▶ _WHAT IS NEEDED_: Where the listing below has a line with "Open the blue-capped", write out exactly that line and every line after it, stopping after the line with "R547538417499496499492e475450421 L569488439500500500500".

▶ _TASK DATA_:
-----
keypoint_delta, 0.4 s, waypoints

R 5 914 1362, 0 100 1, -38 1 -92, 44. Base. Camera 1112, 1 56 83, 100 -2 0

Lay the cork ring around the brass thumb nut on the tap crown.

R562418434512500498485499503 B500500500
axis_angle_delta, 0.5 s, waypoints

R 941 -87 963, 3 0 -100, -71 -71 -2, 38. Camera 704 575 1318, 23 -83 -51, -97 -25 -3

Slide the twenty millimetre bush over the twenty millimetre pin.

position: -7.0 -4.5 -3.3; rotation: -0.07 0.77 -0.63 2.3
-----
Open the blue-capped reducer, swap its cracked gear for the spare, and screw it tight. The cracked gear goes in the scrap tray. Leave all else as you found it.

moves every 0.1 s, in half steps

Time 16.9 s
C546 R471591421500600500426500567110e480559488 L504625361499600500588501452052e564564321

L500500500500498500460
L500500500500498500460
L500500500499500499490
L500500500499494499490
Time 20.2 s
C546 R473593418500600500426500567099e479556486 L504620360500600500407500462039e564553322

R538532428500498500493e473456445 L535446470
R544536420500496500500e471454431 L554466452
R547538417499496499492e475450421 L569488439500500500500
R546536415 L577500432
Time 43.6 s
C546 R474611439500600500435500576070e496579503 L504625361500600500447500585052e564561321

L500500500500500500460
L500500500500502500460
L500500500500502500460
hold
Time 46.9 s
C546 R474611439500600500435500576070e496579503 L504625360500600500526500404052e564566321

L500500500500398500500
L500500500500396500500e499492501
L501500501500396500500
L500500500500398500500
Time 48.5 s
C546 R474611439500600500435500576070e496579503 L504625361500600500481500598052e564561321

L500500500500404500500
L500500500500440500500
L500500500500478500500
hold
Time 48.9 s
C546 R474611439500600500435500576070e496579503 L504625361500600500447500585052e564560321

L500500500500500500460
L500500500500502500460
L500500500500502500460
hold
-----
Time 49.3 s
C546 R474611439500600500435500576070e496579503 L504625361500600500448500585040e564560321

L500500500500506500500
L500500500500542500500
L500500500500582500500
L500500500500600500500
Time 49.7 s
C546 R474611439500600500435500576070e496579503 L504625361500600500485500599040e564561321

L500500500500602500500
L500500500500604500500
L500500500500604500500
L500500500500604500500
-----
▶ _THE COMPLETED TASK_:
Open the blue-capped reducer, swap its cracked gear for the spare, and screw it tight. The cracked gear goes in the scrap tray. Leave all else as you found it.

moves every 0.1 s, in half steps

Time 16.9 s
C546 R471591421500600500426500567110e480559488 L504625361499600500588501452052e564564321

L500500500500498500460
L500500500500498500460
L500500500499500499490
L500500500499494499490
Time 20.2 s
C546 R473593418500600500426500567099e479556486 L504620360500600500407500462039e564553322

R538532428500498500493e473456445 L535446470
R544536420500496500500e471454431 L554466452
R547538417499496499492e475450421 L569488439500500500500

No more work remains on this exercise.